Egemen sınıfların çıkarlarına göre dizayn edilmiş eğitim modelinde; eşitsizlik, şovenizm, rekabetçilik artık öğrenciler tarafından ifşa olmuş ve tepkiler açığa çıkarmıştır. Pandemi döneminde öğrenci gençlikten yükselen seslerin muhatabını bulamaması ve karşılık alamaması gençlerde “bıkma” halini de beraberinde getirdi. Azımsanmayacak kadar genç yurtdışında yaşamak istiyor. Sömürü sisteminin daha “sistemli” olduğu ülkeler, bizimki gibi ülkelerden albenili geliyor. Gençlerdeki bu istemin sebeplerinden biri de kapitalizmin kitlelere sunuluş ve pazarlanış şeklidir. Türkiye’de öğretmen-doktor-avukat olmaktansa Avrupa’da garson olmak tercih edilmektedir. Egemen sınıflar tarafından demokratik kazanımlara ve demokratik hak taleplerine olan saldırılar bu istemleri daha da derinleştirmektedir. TYT’nin olduğu gün Kanal İstanbul, 2 Temmuz anması, Onur Yürüyüşü ve HDP’ye yönelik saldırılara dair eylemler vardı. Bir üniversite öğrencisi bu toplumsal olaylarla ilgilendiğinde bursu kesilebilir, yurttan atılabilir, ailesi aranabilir. Bu denli bir korku atmosferi yaratılan yerde gençlerin kendini baskı altında hissetmeleri ve kendilerini ifade edebilecek alanlar bulamamaları doğaldır. Halbuki lisedeyken üniversitenin liseye nazaran “özgürlükçü” olduğu söylenir. Bunun bir sebebi üniversitede, deneyim biriktirmiş olan gencin kendi sınıf, kimlik çıkarlarını sahiplenme iradesinin daha güçlü olmasıdır. Gelecek kaygısıyla süren 12 yıllık eğitim hayatı sonunda geleceksizlik gerçeğiyle karşılaşır. Geleceksizlik, müdahale etmeyi doğurmaktadır. Bu müdahale, mücadeleye dönüşene kadar da mütevazi bir olgunluğa erişmektedir.

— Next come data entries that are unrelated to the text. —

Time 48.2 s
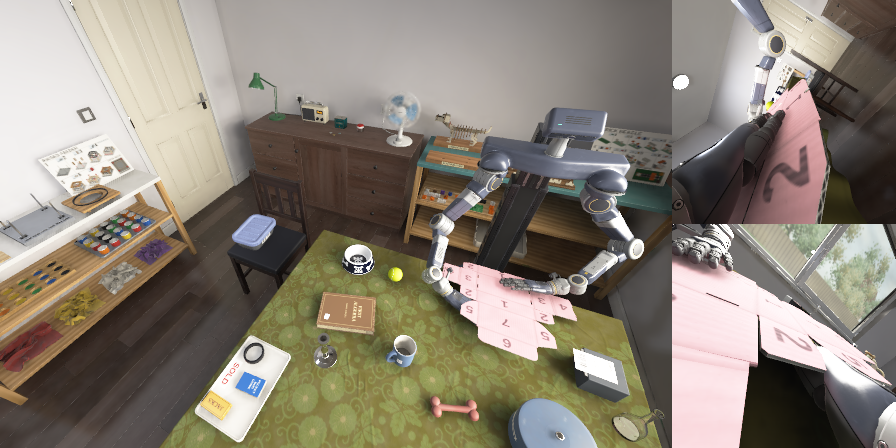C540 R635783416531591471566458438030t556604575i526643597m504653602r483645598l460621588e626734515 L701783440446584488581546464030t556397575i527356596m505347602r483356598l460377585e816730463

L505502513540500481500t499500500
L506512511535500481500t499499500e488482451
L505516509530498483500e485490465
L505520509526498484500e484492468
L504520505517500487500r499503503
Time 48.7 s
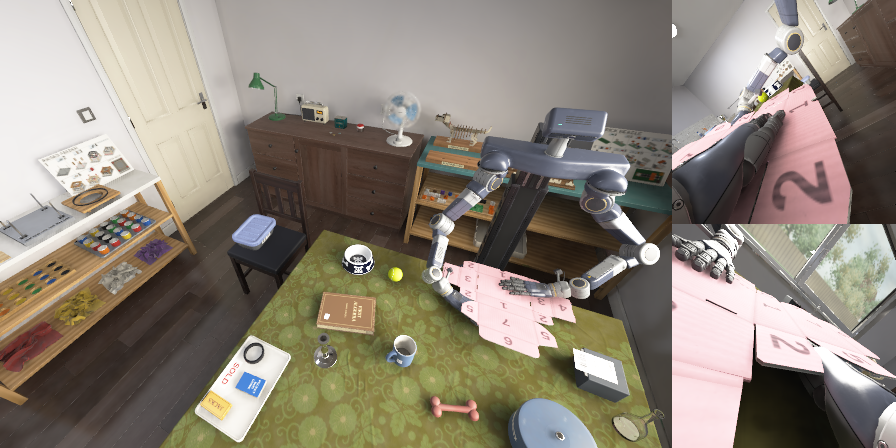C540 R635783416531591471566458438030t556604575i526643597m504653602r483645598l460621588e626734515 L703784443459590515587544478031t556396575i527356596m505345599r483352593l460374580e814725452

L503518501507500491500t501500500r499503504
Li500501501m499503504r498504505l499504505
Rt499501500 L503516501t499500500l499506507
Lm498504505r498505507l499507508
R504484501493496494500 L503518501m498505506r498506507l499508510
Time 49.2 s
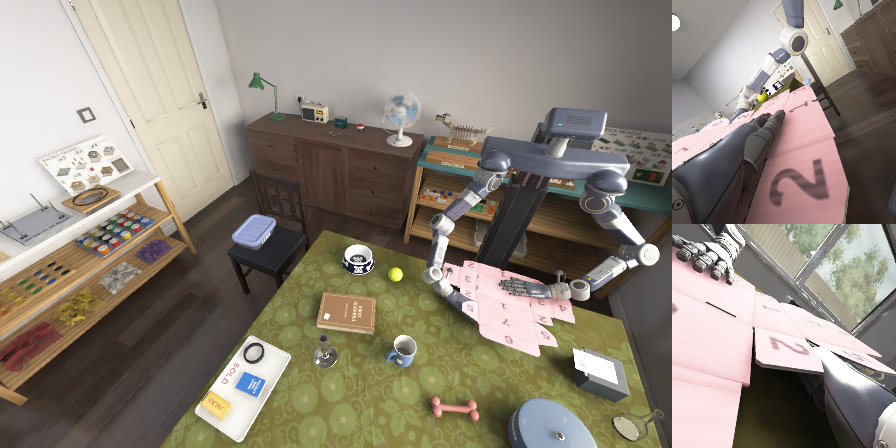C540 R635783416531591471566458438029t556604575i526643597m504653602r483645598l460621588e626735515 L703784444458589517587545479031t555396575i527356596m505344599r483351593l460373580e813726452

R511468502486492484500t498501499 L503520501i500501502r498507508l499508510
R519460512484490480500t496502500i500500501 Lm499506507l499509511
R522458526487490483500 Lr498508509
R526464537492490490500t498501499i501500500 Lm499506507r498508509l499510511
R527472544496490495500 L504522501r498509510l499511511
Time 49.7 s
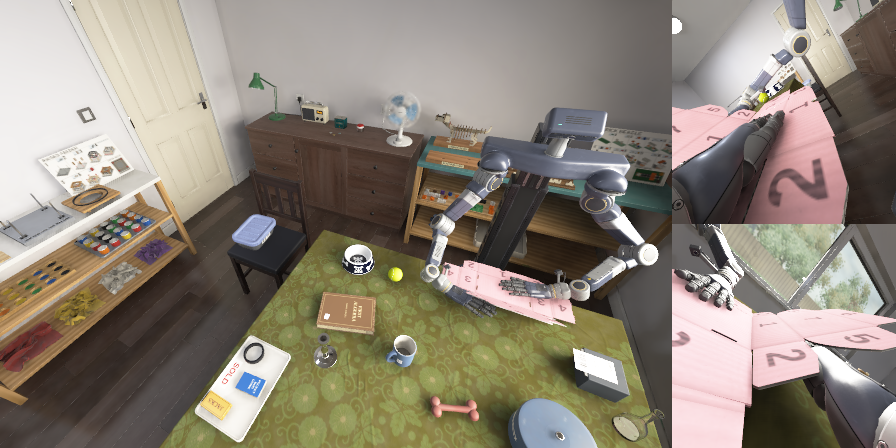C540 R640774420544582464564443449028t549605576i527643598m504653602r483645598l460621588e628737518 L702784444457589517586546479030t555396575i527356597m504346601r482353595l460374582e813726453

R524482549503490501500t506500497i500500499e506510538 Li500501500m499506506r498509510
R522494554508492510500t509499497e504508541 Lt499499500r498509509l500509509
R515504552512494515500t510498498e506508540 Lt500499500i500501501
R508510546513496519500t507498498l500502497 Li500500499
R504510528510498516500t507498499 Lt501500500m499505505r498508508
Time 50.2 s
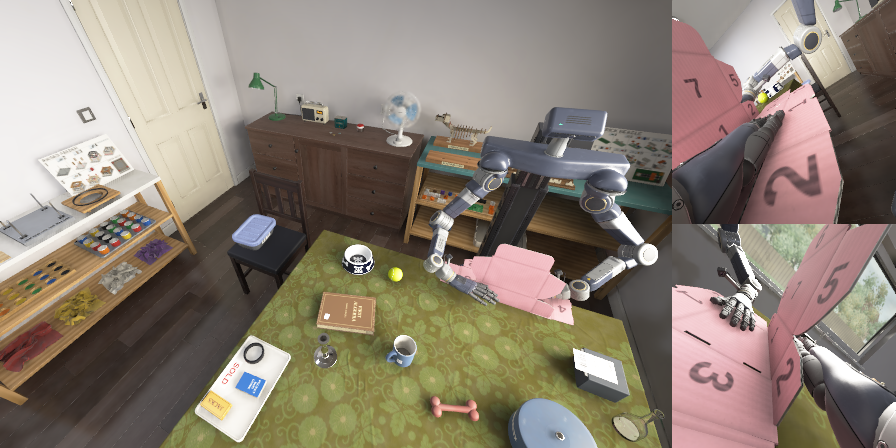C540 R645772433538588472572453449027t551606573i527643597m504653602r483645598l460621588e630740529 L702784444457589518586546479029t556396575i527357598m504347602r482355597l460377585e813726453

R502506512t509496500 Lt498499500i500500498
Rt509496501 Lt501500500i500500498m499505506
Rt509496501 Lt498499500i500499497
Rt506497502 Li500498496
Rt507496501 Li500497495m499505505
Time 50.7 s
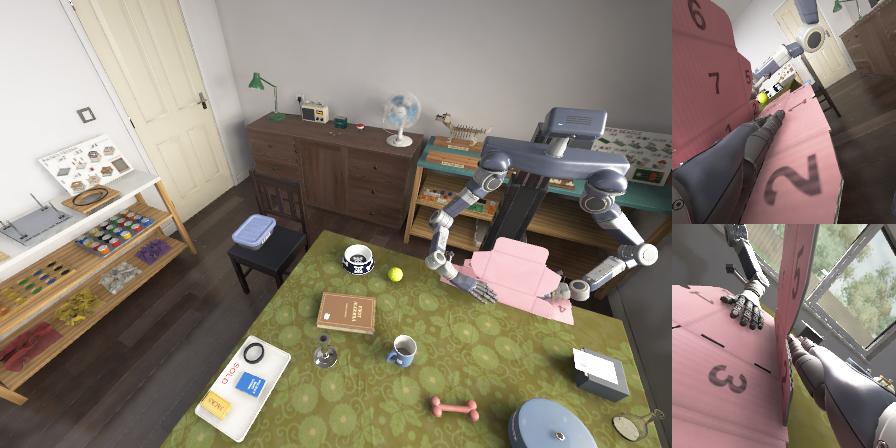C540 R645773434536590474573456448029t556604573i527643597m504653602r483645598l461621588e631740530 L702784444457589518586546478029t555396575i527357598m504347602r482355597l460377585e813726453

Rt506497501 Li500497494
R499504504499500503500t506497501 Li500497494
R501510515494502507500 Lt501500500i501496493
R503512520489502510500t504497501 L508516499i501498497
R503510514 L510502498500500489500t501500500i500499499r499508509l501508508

Sınavlar, bireysel kurtuluş yalanları ile rekabete dayalı bir dünya düzeninin yansımasıdır. Sebeplerini ortan kaldırmadıkça yansımaların yalnızca şekli değiştirecektir. Özü her zaman egemen sınıfların çıkarlarını korumak olacaktır. Özerk-demokratik üniversite istemi; eşit, parasız, bilimsel ve anadilde eğitim hakkının yarattığı bir istemdir. Toplumsal olarak yalnızca üniversite ve lise öğrencilerini değil, genişçe bir kesimi buluşturan taleplerdir. Düşük gelirle geçinmek zorunda kalan aile üyelerini, kadınları ve LGBTİ+’ları, öğretim üyelerini, ezilen ulusları, sanat ve bilimle ilgilenmek isteyenleri ve işsizleri bu mücadele etrafında da örgütlemek gerekmektedir. Sömürü düzeninde bizi buluşturan her alanı mücadele alanına çevirmek ileri atılmamızı ve bizim olanı almamızı sağlayacaktır. Bireysel kurtuluş örgütsüzlüğü öğütler, gerçek kurtuluş için örgütlenelim.